Shares of Hindustan Aeronautics Ltd (HAL) dropped more than 5% to Rs. 2,475 apiece on the Bombay Stock Exchange (BSE) after the Indian government launched an offer for sale (OFS) to sell 3.5% stake in HAL at a floor price of Rs. 2,450 per share.
Base Offer Size and Oversubscription Option
According to the regulatory filing, the OFS comprises a base issue size of 1.75% or 58.51 lakh shares, with an option to retain oversubscription of an equal quantum. “In the event the oversubscription option is exercised, the equity shares forming part of the base offer size and the oversubscription option will represent 3.50 per cent (1,17,03,563) equity shares of the company,” HAL said.
The government plans to sell a 1.75% stake on March 23-24, and has the option to sell 1.75% more stake if needed. The two-day Offer For Sale (OFS) will open for institutional investors on Thursday and for retail buyers on Friday. The government owns a 75.15% stake in HAL, which is a Central Public Sector Enterprise (CPSE) under the Defence Ministry.

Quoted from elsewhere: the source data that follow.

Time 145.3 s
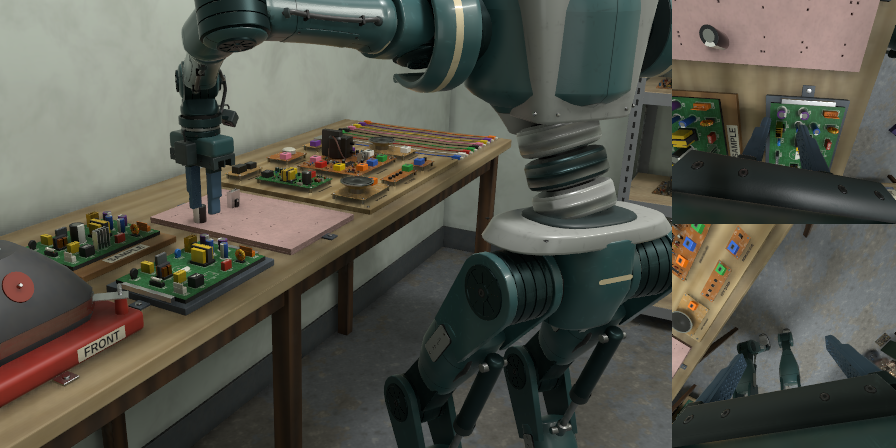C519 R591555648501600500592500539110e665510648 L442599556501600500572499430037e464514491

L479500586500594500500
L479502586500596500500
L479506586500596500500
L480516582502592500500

Revenue Estimates and Profits
The government has so far mopped up Rs. 31,106.6 crore from disinvestment and share buyback in CPSEs. The government had last month pegged a lower revised estimate of disinvestment revenue for the current fiscal year at Rs. 50,000 crore, against the budget target of Rs. 65,000 crore.
For the quarter ended December 2022, state-owned Hindustan Aeronautics Limited reported a net profit of Rs. 1,155 crore, up 24% year-on-year as against Rs. 933 crore. Although, its revenue from Operations fell to Rs. 5,665 crore as compared to Rs. 5,894 crore in the corresponding quarter of last year.
Analysts believe that the HAL OFS could have a muted response from retail investors. A 5% discount to the market price may not attract investors, who are already hesitant in investing in government offerings that come at a premium to the market price.
Expert Take on HAL OFS
According to market experts, the HAL OFS is expected to attract demand from long-term investors who are bullish on the defence sector. The Indian defence sector is expected to grow at a compound annual growth rate of 6.5% over the next five years. The government's push to make India self-reliant in defence manufacturing through its “Atmanirbhar Bharat” (self-reliant India) initiative is expected to drive growth in the sector.
The OFS route is seen as the most attractive mode of divestment for the government in the current market scenario. The government has been using the OFS route to sell stakes in several public sector enterprises, including Coal India, Indian Oil, and Bharat Electronics.